Mandi, Nov 22 (IANS): Researchers at the Indian Institute of Technology (IIT) Mandi have discovered an important biomolecular mechanism for the formation of protein clusters or aggregates that are often seen in Alzheimer's disease.

Alzheimer's is the most common form of dementia that slowly destroys memory and other important mental functions.

The team, which also included researchers from the University of Cambridge, UK, and University of South Florida in the US, showed that signal peptide of the Amyloid Precursor Protein (APP) can combine with other peptides to form misfolded aggregates like Amyloid beta peptide that deposit outside of cells and cause diseases.

Signal peptides act as a postal address for the proteins inside the cell. While proteins are essential for virtually every process within the cell, their disturbed functions due to aggregation and/or misfolding can result in harmful effects. There are more than 50 diseases that are associated with protein aggregation/misfolding.

Alzheimer's, for example, is linked with the deposition of misfolded peptides called Amyloid beta peptide in the spaces between nerve cells.

But till now, it was unknown that signal peptide of APP also have the tendency to form disease-causing aggregates.

"In Amyloid precursor protein, so far only Aß region was known to form toxic aggregates. Here, we discovered that Signal peptide of Amyloid precursor protein not only forms cell-killing aggregates but also enhances the aggregation of Amyloid beta peptide peptide, under in-vitro conditions," said lead researcher Dr.
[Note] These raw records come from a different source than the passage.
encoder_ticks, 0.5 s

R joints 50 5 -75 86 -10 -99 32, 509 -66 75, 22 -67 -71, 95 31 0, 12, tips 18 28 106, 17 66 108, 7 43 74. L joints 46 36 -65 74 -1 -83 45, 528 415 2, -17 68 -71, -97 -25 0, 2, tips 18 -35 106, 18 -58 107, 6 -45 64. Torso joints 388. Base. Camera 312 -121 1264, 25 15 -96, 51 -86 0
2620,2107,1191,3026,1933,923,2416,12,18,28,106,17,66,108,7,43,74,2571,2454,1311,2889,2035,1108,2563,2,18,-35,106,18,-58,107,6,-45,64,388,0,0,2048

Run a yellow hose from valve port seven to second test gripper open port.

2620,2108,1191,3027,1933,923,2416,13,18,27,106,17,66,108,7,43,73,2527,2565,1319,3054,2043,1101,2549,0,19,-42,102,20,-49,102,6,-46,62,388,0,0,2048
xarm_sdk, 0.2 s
Rajanish Giri, Associate Professor, at IIT-Mandi's School of Basic Sciences.

In the study, published in the journal Cell Reports Physical Science, Giri noted that usually, as the protein reaches to its destination, the signal peptides are cut off from the proteins and often degraded by the cellular machinery.
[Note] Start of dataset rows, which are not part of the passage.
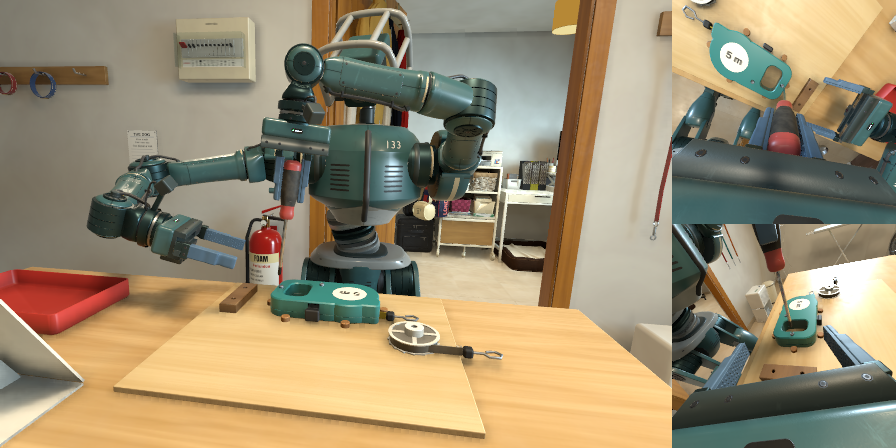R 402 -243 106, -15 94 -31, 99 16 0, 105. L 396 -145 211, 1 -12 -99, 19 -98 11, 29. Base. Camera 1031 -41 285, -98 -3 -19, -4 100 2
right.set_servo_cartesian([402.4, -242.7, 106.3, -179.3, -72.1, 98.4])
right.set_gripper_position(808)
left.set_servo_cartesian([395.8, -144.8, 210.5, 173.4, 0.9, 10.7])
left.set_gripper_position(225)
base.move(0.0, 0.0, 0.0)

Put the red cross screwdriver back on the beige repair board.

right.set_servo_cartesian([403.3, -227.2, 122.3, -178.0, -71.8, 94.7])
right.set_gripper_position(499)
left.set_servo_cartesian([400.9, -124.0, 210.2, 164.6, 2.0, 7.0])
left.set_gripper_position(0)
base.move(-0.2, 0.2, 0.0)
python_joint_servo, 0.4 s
To understand, the team studied the aggregation pattern of a signal peptide of the APP, which after being cut-off is called APP1-17SP.
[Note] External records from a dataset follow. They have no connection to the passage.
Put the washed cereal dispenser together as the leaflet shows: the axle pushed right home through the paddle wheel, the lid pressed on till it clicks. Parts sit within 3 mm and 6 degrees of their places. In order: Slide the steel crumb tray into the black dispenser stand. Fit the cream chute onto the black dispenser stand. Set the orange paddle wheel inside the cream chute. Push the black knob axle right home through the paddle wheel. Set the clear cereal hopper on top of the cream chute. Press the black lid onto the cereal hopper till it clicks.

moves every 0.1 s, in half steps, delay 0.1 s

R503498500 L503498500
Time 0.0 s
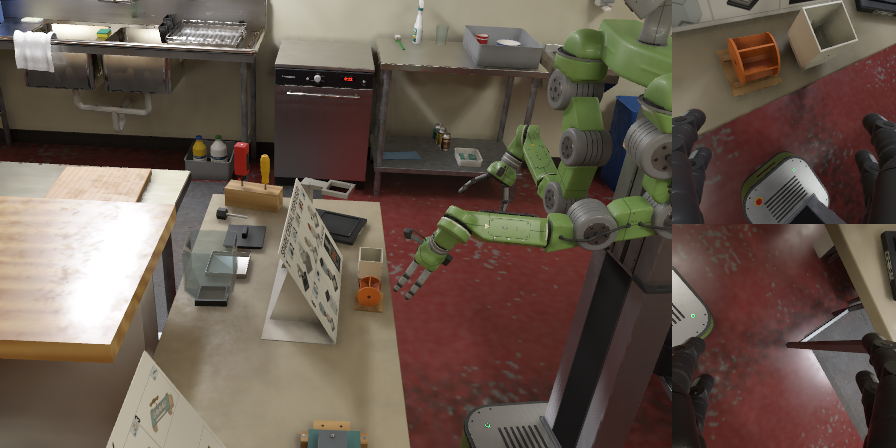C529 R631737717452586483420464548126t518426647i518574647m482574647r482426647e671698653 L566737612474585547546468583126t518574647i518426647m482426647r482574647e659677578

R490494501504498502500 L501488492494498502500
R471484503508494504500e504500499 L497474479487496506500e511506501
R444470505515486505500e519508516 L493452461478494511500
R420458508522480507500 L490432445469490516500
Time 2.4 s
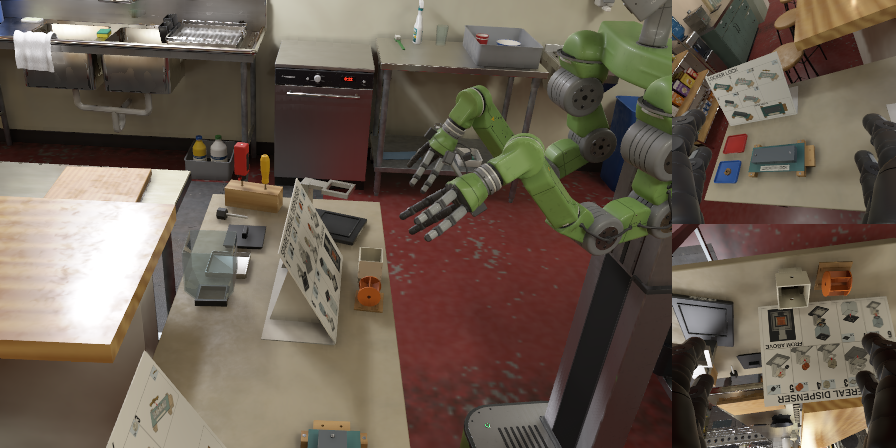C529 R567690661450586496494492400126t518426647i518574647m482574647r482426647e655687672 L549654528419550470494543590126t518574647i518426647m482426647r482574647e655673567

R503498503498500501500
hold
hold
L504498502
They found that APP1-17SP associates with Alzheimer's disease-associated peptide Amyloid beta peptide and forms aggregates with higher toxicity.

The team performed experiments on the APP1-17SP using dye-based assays and found that APP1-17SP can bind to these aggregate-tracking dyes. Similar experiments of APP1-17SP with Amyloid beta peptide peptide also led to the formation of characteristic fibrillar aggregates. In fact, the Amyloid beta peptide-APP1-17SP mixture displayed higher cytotoxicity compared with Amyloid beta peptide and APP1-17SP separately.

"This is the first report on an aggregation of signal peptides in isolation" said Giri. "Our study shows a possible link between signal peptide aggregation and Alzheimer's Amyloid beta peptide peptide aggregation."

"This study will help in future research that could provide relation of other signal peptides to disease pathogenesis," he noted.